¡Vaya visita la que tuve con los padres de mi novio! No se me va a olvidar ni en la vida. Imagínate: miro dentro de una olla y, bajo una capa gruesa de grasa blanca, había patitas de cerdo, orejas ¡hasta un morro entero mirándome fijamente! Me dio un escalofrío, ¡puaj! No pude ni probarlo, aunque no quería ofender a nadie.
Primer encuentro: recibimiento caluroso
Mi novio, vamos a llamarle Javier, me invitó a su pueblo a conocer a sus padres. Su madre, digamos Carmen López, y su padre, José Martínez, viven en una casita con un pequeño jardín. Iba nerviosa, pero fueron súper amables. Carmen me abrazó, me sirvió té con un pastel casero y José no paraba de contar chistes e historias. Me relajé, pensando que todo iría bien… Pero eso solo era el principio.
Pesadilla culinaria: ¿qué hay en la olla?
A la hora de cenar, Carmen nos llamó a la mesa. Esperaba algo sencillo pero rico, como unas patatas con filetes o un cocido. Pero en la mesa solo había una olla enorme con un olor rarísimo. Cuando miré dentro, casi me desmayo: flotaba una capa de grasa y, debajo, un líquido turbio con patitas, orejas ¡y hasta el hocico del cerdo! Era una especie de callos, pero en versión terrorífica.
Carmen, orgullosa, dijo: “Es nuestra receta familiar, ¡un plato especial!” Intenté sonreír, pero por dentro me encogí. Javier me guiñó el ojo: “Prueba, está bueno”. Pero ni loca. En mi casa también se hacen platos tradicionales, pero bien presentados, sin trozos que te miren. Fue como una peli de miedo. Me excusé diciendo que no tenía hambre, pero noté que Carmen se mosqueó un poco.

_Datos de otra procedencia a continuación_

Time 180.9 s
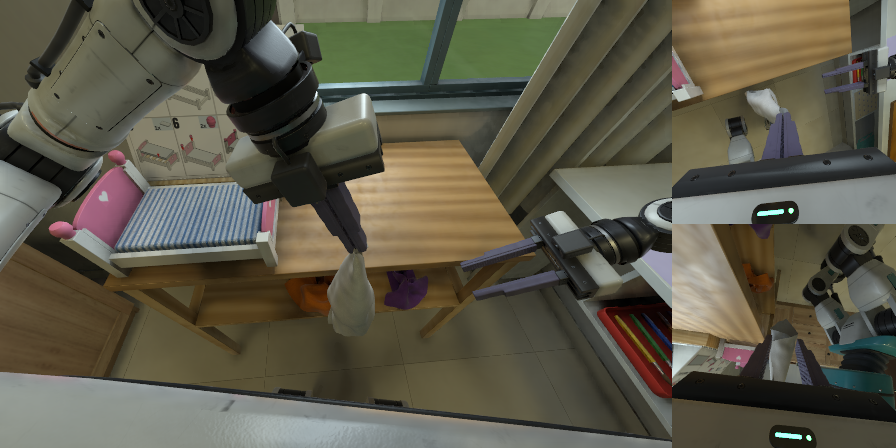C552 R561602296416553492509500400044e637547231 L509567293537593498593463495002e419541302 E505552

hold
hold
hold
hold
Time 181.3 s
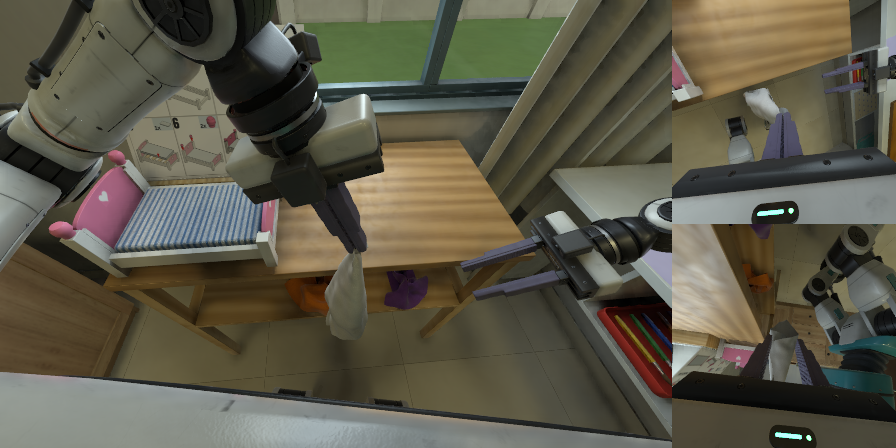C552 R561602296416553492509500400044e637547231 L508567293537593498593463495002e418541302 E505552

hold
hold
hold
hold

Costumbres chocantes: los platos y las tradiciones
Después de cenar, ofrecí ayudar, pero me dijeron que los invitados no fregaban. “¡Genial!”, pensé, “¿tendrán lavavajillas?” ¡Nada de eso! Carmen solo pasó los platos por agua fría y los guardó. Los cubiertos, igual, un enjuague rápido y listo. Flipé. En mi casa todo brilla, con jabón y agua caliente.
José, al verme sorprendida, comentó: “No nos gusta perder tiempo en tonterías. ¡Lo importante es que la comida sabe bien!” Asentí, pero por dentro pensaba: “¿Cómo pueden comer así?”. Luego vi un montón de basura en un rincón: peladuras, envases, hasta huesos. Carmen me explicó que sacaban la basura solo una vez a la semana para “no estar yendo cada día”. En mi casa se vacía a diario, ¡y la cocina siempre reluciente!

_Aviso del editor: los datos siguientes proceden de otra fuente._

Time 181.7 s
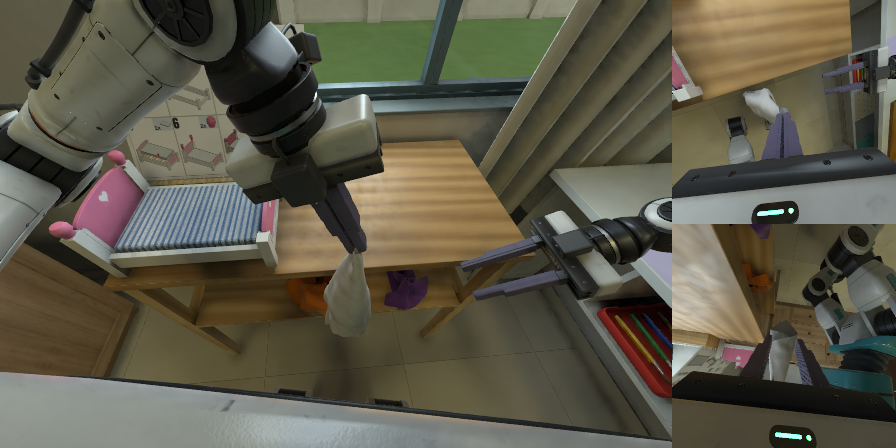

Más sorpresas: el desayuno del horror
Al día siguiente, esperaba algo normal… ¡pero me ofrecieron los mismos callos! Carmen los sacó de la nevera (sí, en la misma olla) y dijo: “Acábalos, que están frescos”. Volví a decir que no y comí solo pan con mantequilla. Javier intentó suavizarlo diciendo que era su tradición, pero yo ya contaba los minutos para irme.
Me enteré de que casi no tenían electrodomésticos. Ni aspiradora, la lavadora era antigua y el lavavajillas, ni en sueños. Carmen alardeaba de su “vida sencilla”, pero para mí era demasiado. Hasta en el baño había un trapo común para todos. ¡Ahí sí que me rendí!
Escape al aire libre: paseos por el pueblo
Lo único bueno fueron los paseos. Me perdí por el parque, las callecitas bonitas y hasta me refugié en un bar para comer algo decente. Pero al volver a la casa, me sentía incómoda. Javier entendía mi cara y hasta me confesó que a veces le daba vergüenza cómo vivían sus padres. Pero no pensaba cambiar nada.
De vuelta a casa: lecciones aprendidas
Cuando llegué a mi piso, abracé mi lavavajillas y comí en un plato limpio, feliz. Esta visita me enseñó a valorar el orden de mi casa. Sigo con Javier, pero dejé claro: más de un día con sus padres, no. Y pactamos que en nuestro futuro hogar habrá platos limpios, basura que se saca cada día ¡y cero morros de cerdo en la olla!
Al final, entendí que cada uno vive a su manera. No juzgo a Carmen y José, es su casa. Pero a mí me quedó claro: el orden y la limpieza no son tonterías. ¡Y ahora lo valoro más que nunca!